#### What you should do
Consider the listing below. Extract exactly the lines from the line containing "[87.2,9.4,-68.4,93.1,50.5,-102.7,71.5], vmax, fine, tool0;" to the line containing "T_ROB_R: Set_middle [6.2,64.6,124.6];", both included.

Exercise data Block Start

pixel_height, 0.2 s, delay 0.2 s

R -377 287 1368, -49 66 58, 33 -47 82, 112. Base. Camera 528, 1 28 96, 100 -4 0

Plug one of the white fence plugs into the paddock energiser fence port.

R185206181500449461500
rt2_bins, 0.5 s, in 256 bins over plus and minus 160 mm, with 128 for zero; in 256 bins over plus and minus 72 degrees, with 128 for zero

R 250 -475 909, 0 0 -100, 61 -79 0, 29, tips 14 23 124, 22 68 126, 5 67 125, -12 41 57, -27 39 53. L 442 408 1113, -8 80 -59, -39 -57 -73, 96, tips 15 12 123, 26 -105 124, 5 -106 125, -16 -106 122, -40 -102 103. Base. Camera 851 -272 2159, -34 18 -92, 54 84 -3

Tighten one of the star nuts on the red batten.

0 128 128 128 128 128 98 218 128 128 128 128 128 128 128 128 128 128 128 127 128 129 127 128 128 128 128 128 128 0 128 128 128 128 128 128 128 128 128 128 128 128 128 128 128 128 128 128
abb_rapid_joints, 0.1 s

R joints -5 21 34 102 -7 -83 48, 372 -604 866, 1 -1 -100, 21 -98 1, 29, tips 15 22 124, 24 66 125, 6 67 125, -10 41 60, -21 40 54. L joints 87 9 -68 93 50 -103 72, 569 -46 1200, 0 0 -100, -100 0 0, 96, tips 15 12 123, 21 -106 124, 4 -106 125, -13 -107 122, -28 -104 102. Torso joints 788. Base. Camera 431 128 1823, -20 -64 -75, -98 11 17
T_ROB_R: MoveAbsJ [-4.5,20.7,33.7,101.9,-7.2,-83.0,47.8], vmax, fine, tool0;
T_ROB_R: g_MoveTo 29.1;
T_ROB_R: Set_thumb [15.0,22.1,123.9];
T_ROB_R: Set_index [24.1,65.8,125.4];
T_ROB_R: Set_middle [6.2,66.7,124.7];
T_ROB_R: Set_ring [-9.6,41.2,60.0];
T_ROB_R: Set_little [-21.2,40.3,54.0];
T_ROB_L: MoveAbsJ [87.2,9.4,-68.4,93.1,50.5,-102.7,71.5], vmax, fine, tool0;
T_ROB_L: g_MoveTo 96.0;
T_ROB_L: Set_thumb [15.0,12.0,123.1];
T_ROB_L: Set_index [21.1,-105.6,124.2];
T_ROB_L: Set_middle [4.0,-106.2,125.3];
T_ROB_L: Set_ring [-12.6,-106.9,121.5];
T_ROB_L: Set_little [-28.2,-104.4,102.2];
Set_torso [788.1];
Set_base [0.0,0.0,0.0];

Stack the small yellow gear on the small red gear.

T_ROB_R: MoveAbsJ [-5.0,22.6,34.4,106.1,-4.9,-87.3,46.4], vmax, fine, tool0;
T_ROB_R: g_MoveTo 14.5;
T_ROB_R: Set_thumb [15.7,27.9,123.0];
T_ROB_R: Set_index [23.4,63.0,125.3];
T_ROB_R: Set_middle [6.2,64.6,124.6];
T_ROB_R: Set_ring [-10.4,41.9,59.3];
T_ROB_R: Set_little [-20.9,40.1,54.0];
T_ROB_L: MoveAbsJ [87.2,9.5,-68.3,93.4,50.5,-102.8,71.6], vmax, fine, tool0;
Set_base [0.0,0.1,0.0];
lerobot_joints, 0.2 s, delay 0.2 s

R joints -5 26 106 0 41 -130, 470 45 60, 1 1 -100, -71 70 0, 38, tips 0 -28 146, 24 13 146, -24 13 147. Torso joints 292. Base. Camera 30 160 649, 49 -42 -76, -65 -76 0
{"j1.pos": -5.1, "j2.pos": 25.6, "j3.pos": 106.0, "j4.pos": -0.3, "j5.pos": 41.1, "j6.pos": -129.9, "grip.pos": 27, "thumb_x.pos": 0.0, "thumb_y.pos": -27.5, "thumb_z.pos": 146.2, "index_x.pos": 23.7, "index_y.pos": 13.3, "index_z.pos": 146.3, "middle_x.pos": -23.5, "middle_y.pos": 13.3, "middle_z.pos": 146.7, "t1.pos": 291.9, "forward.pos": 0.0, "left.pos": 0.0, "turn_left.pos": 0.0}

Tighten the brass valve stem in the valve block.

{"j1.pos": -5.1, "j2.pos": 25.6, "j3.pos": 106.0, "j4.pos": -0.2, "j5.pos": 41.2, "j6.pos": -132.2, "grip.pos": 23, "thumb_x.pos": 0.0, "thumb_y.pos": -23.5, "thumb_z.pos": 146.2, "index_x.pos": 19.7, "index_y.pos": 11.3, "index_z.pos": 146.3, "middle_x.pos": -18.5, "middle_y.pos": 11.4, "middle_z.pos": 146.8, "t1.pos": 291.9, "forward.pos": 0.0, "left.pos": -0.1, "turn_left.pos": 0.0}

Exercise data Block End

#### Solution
T_ROB_L: MoveAbsJ [87.2,9.4,-68.4,93.1,50.5,-102.7,71.5], vmax, fine, tool0;
T_ROB_L: g_MoveTo 96.0;
T_ROB_L: Set_thumb [15.0,12.0,123.1];
T_ROB_L: Set_index [21.1,-105.6,124.2];
T_ROB_L: Set_middle [4.0,-106.2,125.3];
T_ROB_L: Set_ring [-12.6,-106.9,121.5];
T_ROB_L: Set_little [-28.2,-104.4,102.2];
Set_torso [788.1];
Set_base [0.0,0.0,0.0];

Stack the small yellow gear on the small red gear.

T_ROB_R: MoveAbsJ [-5.0,22.6,34.4,106.1,-4.9,-87.3,46.4], vmax, fine, tool0;
T_ROB_R: g_MoveTo 14.5;
T_ROB_R: Set_thumb [15.7,27.9,123.0];
T_ROB_R: Set_index [23.4,63.0,125.3];
T_ROB_R: Set_middle [6.2,64.6,124.6];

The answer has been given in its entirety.